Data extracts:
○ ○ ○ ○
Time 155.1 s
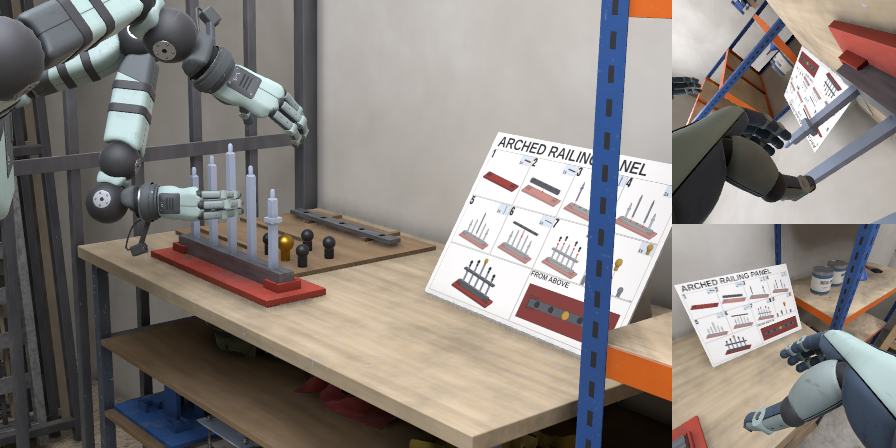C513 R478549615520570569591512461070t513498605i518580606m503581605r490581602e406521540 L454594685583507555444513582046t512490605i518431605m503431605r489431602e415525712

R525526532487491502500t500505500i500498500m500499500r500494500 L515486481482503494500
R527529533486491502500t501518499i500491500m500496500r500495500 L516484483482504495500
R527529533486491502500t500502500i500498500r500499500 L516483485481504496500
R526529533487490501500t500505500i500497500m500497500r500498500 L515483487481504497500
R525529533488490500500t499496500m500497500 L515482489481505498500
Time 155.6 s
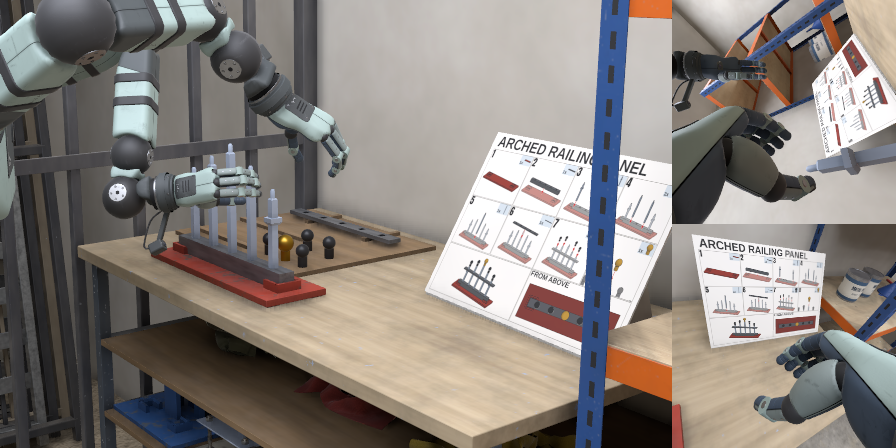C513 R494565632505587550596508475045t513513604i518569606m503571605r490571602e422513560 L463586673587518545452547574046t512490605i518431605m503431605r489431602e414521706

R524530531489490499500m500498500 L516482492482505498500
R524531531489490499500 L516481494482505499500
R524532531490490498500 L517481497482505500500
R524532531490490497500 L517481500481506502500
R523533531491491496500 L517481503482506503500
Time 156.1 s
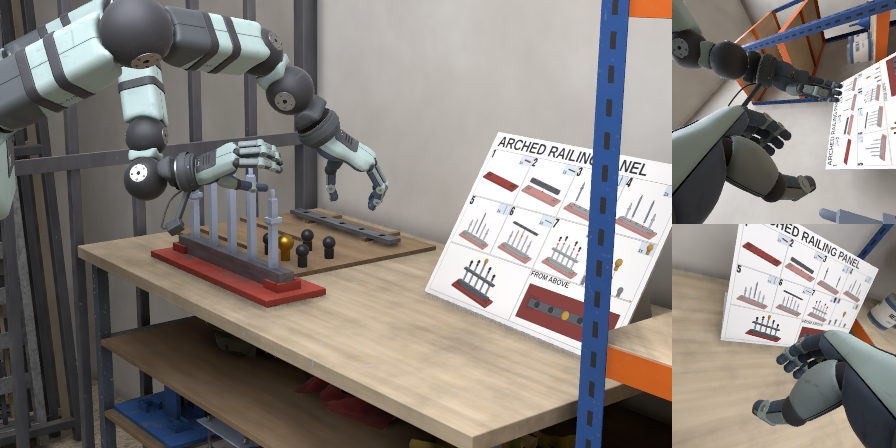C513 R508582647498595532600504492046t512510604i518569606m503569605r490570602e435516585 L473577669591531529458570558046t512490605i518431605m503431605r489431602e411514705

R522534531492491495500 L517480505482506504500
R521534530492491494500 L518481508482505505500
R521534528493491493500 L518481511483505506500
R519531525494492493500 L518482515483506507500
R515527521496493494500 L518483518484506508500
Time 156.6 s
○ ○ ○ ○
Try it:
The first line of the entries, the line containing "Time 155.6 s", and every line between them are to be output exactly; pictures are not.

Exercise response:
Time 155.1 s
C513 R478549615520570569591512461070t513498605i518580606m503581605r490581602e406521540 L454594685583507555444513582046t512490605i518431605m503431605r489431602e415525712

R525526532487491502500t500505500i500498500m500499500r500494500 L515486481482503494500
R527529533486491502500t501518499i500491500m500496500r500495500 L516484483482504495500
R527529533486491502500t500502500i500498500r500499500 L516483485481504496500
R526529533487490501500t500505500i500497500m500497500r500498500 L515483487481504497500
R525529533488490500500t499496500m500497500 L515482489481505498500
Time 155.6 s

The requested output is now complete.